A: Two. One’s a rescue and one’s a tiny little midget runt that’s tried to die a couple of times. Once you put so much work into an orphan and spend so much effort into keeping them alive, it’s hard to let them go.

Q: You spent a lot of time in Africa. Did you work on exotic animals over there?

A: I was in Africa for 10 years teaching wildlife conservation, which is more about dealing with people than animals. Although I took a group of students to an ostrich farm in Botswana and the owner of the farm had an ostrich in a paddock with an injury under its wings. He was trying to show us and he was struggling with the ostrich and the ostrich accidentally kicked itself in the head. They have these big claws and it tore off the skin on its head. I told the owner that I’m a vet, so he got some suture material. The birds are unbelievably strong. It took six students to sit on it to hold it still, and another student was holding its head. The ostrich eventually calmed down and I stitched it up and it jumped up and everything was fine.

Q: And Tanzania. I read that you did some work there, too.
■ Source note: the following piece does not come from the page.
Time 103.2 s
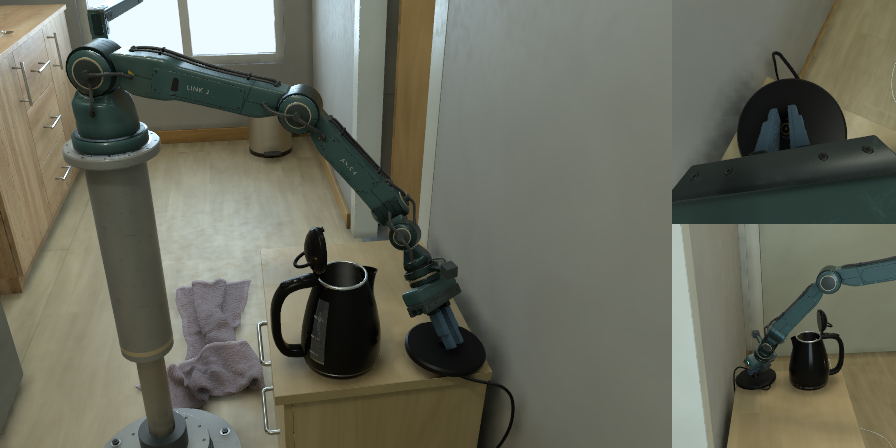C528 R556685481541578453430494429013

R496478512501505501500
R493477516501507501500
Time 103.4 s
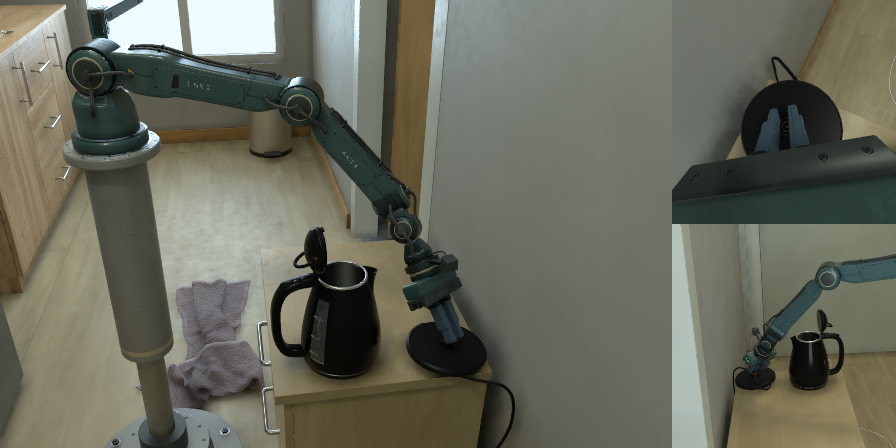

A: I had some friends who started the Meserani Snake Park in Tanzania. I was there when a fisherman had found a nest of baby crocodiles near a village, and the villagers didn’t want them near. So I went on a two-day Land Rover trip to collect the baby crocodiles. I got a bucketful of 12 baby crocs, just a couple of days old. They were about 10 inches long. We drove back and I had to sit with them on my lap so they wouldn’t stress out. At the park, they had built an enclosure for them. They were too small to eat meat so they had to feed them insects, so at night they set up these floodlights to attract insects, then they put up big fans to blow the insects down to the surface of the water where they were eaten by the crocodiles. I went back to the park about 15 years later and they still had six or seven of the crocs and they had started reproducing, so they were having their own baby crocs.

Q: You’re a grandma!

A: Yes! It was great seeing them continuing to reproduce.

Q: And so now you’re doing work with slightly less exotic animals. Cats. Dogs. And whatever’s running around in people’s backyards.
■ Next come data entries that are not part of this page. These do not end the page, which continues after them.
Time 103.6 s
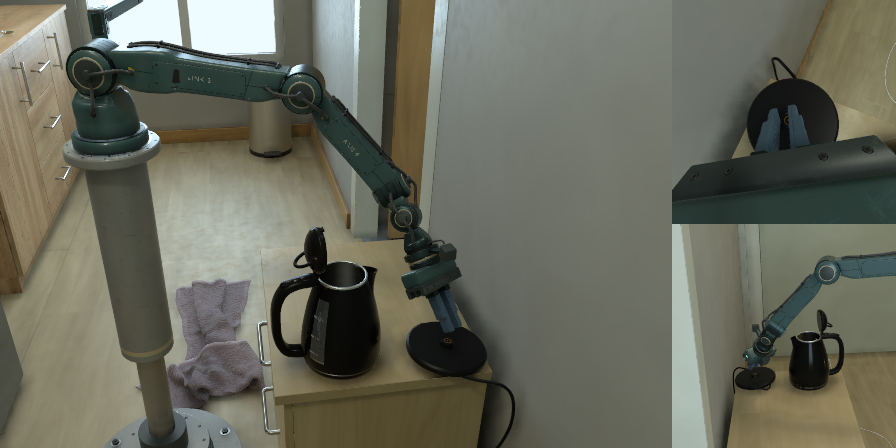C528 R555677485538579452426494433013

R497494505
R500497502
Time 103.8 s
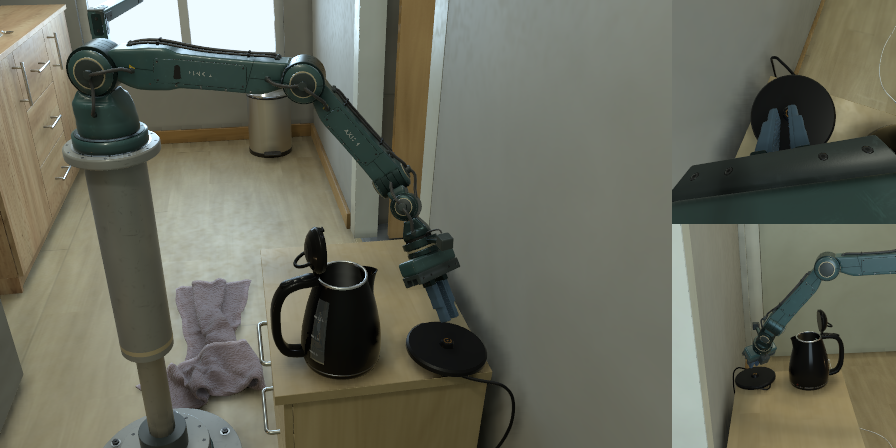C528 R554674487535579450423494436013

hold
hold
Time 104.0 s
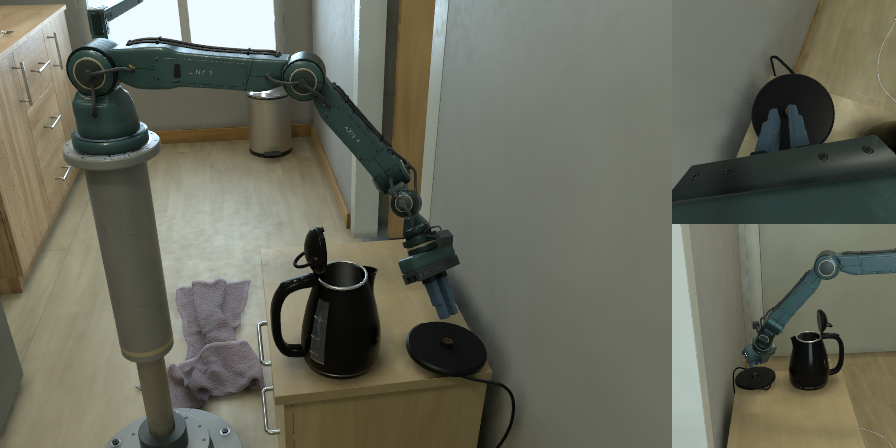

A: At Long Beach Animal Hospital we have a policy that we treat all wild animals for free. Our No. 1 priority is to return them to where they were found. Otherwise, we send [them] out to a rescue group. There are rescue groups for possums, raptors, raccoons, turtles and tortoises. One of the things we’ve done here is make prosthetics for turtles and tortoises who have had a leg chewed off by a dog. The turtle might be fine, but it only has three legs, so we glue these things on, think of a drawer pull — something round and smooth, and we glue that on to the bottom of their shell so it doesn’t drag. We do that on a regular basis.

Q: So I suppose you get a lot of parents bringing in injured birds and things they find lying around?
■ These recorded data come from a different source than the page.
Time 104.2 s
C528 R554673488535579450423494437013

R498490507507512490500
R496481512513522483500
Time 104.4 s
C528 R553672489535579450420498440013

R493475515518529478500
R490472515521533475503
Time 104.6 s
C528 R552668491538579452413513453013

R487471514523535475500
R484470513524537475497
A: My favorite was a baby iguana named Lizzy. It was a pet and these kids had it outside playing with it and someone ran over it with a skateboard and it ruptured and its insides were on the outside. The kids were crying and they were going to have a funeral for it because it looked dead. In the middle of the funeral, Lizzy popped up.

Q: That’s something everyone fears at a funeral…

A: So these kids talked their dad into bringing it to a vet, so here are these big-eyed children with Lizzy in a shoebox. I took him into surgery to try to fix him. We carefully cleaned everything, got his insides back inside and sutured him closed from his left front leg to his back right leg and put him in an incubator.

The problem with iguanas when they’re under anesthesia is their metabolism is so slow that they might have just one heartbeat every minute, so it’s hard to tell whether it’s dead or alive, which sounds weird. So the dad called to ask how Lizzy was and I said that the surgery went well, and the next thing was the dad and the kids showed up and they wanted to have their picture taken with the vet who saved Lizzy and I didn’t want to tell them that Lizzy might be dead. I got him out of the incubator and we took pictures with this limp thing and I was thinking “please don’t be dead.”

A couple of hours later Lizzy was fine and they put him in a shoebox and went home. After that they sent me pictures: Lizzy’s first cricket, Lizzy’s first bowel movement, things like that. It was very sweet.